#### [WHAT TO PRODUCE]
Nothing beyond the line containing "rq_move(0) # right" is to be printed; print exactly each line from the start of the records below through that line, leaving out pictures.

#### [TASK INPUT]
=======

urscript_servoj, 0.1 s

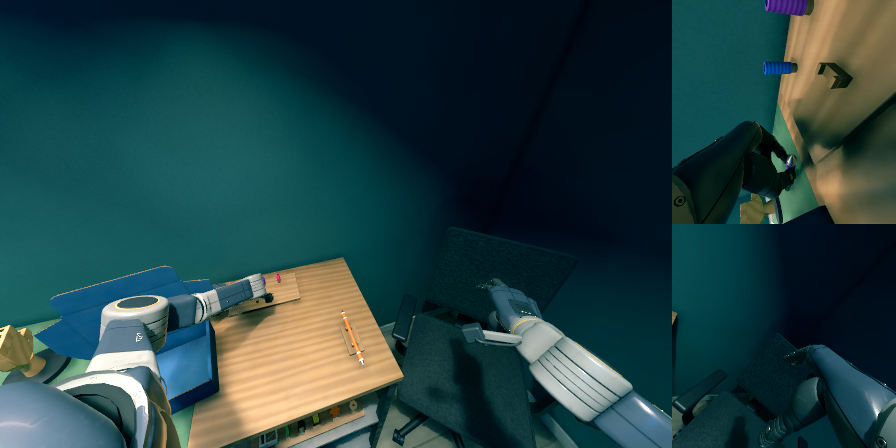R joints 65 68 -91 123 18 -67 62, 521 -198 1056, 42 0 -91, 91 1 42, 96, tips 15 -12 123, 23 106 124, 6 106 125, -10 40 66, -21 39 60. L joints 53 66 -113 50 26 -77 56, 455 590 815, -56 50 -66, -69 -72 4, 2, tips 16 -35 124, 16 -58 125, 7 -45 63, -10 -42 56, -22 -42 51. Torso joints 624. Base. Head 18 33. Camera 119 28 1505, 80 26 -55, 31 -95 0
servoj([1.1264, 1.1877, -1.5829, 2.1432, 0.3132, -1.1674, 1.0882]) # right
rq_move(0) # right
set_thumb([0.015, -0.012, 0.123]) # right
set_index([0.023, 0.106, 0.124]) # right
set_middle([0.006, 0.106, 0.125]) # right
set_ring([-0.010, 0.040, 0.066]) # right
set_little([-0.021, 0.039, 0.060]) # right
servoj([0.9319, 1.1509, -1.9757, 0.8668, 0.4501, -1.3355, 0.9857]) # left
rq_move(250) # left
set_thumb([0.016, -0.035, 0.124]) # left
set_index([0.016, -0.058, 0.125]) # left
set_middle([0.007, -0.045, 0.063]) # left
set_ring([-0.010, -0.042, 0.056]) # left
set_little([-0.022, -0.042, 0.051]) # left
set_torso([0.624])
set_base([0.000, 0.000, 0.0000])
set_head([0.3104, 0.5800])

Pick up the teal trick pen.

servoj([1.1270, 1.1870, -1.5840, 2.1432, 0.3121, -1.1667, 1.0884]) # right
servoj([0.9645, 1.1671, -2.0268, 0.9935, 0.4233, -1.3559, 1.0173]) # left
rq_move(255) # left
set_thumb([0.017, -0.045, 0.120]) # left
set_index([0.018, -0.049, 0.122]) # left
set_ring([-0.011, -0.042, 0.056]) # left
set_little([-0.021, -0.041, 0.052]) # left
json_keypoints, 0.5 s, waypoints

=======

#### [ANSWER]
urscript_servoj, 0.1 s

R joints 65 68 -91 123 18 -67 62, 521 -198 1056, 42 0 -91, 91 1 42, 96, tips 15 -12 123, 23 106 124, 6 106 125, -10 40 66, -21 39 60. L joints 53 66 -113 50 26 -77 56, 455 590 815, -56 50 -66, -69 -72 4, 2, tips 16 -35 124, 16 -58 125, 7 -45 63, -10 -42 56, -22 -42 51. Torso joints 624. Base. Head 18 33. Camera 119 28 1505, 80 26 -55, 31 -95 0
servoj([1.1264, 1.1877, -1.5829, 2.1432, 0.3132, -1.1674, 1.0882]) # right
rq_move(0) # right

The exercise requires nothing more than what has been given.